Just about every gardener is aware of our west coast native California Poppy. It has a huge range from far southern Washington State to Mexico. There are several subspecies, but this one is exceptional. This PERENNIAL California Poppy is very different than the species. ‘Martima’ or Coastal California Poppy is a low, tidy, mat that erupts in wave after wave of flowers from spring to autumn. The tight congested foliage is handsome blue green and pairs well with the golden flowers that have a central area of orange. This plant is native to sand/very well drained soils and if you replicate that in your garden this is a very long lived plant. It also excels in the very well drained soil of containers and will drape over the edge and follow the contours closely. Ideally this plant is adapted to slopes with just light water during the summer. No need to dead head this plant is naturally remontant- re-blooming without any intervention from the gardener. Loved by all native pollinators and cherished by big black and yellow native bumbles. To 4″ tall as foliage – 8″ in flower its spread on average is about 2′ x 3′ in a year. Detests all shade, do not even try. Eschscholzia californica maritima is native to the northern and central California coast. Avoid compost and enriched soils, average soil is best. Not bothered by deer, rabbits, slugs, snails. So, why isn’t everyone growing this fantastic plant?

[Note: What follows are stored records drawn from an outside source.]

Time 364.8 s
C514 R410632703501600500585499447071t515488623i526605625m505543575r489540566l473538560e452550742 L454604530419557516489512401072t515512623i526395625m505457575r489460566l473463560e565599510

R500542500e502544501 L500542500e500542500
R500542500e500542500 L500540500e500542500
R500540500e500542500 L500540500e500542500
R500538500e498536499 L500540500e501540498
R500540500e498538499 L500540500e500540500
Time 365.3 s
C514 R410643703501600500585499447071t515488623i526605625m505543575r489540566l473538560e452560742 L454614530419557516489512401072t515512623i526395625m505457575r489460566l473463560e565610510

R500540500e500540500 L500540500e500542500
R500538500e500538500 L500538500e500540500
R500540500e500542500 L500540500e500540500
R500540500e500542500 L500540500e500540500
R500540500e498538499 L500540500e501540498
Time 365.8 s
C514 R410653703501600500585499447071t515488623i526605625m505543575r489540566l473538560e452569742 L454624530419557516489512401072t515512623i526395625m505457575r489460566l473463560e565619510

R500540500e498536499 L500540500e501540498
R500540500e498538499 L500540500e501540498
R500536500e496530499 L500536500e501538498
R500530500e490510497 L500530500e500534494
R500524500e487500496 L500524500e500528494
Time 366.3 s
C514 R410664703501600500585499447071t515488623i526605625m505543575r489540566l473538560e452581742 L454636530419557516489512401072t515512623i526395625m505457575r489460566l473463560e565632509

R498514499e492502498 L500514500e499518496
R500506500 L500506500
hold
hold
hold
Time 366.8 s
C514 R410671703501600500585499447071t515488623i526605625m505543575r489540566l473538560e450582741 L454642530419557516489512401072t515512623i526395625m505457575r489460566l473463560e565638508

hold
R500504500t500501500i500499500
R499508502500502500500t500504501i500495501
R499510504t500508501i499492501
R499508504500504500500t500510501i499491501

Coastal (Yellow) mitrewort is a little seen but wonderful native primarily in Oregon- going to BC in the north to very far northern California to our south. In Oregon its found primarily on open north exposed aspects and steep hillsides, often near seeps. Glossy foliage is the same shape as Tellima grandilflora which has dull lighter green leaves. In spring to summer 12″ straight stems unfurl intricate chartreuse yellow flowers that line a scape. Evergreen to semi evergreen perennial for part shade to full sun. Closely related to Heuchera this member of the Saxifrage family improves greatly under cultivation. As a small scale ground cover in part shade its a good native for the dry areas around trees. Light summer supplemental water – but never boggy and hot. Established plants are robust and handsome and are NOT afflicted by powdery mildew. The vertical yellow flowers lined with little intricate 3-d flowers brings many tiny pollinators. To 18″ across forming an expanding clump. This is a very good native perennial that is almost never seen in gardens but is local and excellently adapted to our climate, again it also improves greatly under cultivation and it responds to enriched soil. Drought adapted in shade. Winter foliage is smaller and takes on bright red tints. Common in the Oregon Coast Range as well as the western Cascade foothills. Super saxifragaceae for your stumpery. Adorable in bloom. Associated plants in the wild are Oxalis oregana, Tellima grandiflora, Adiantum aleuticum, Heuchera chlorantha. A very handsome plant. Oregon native plant.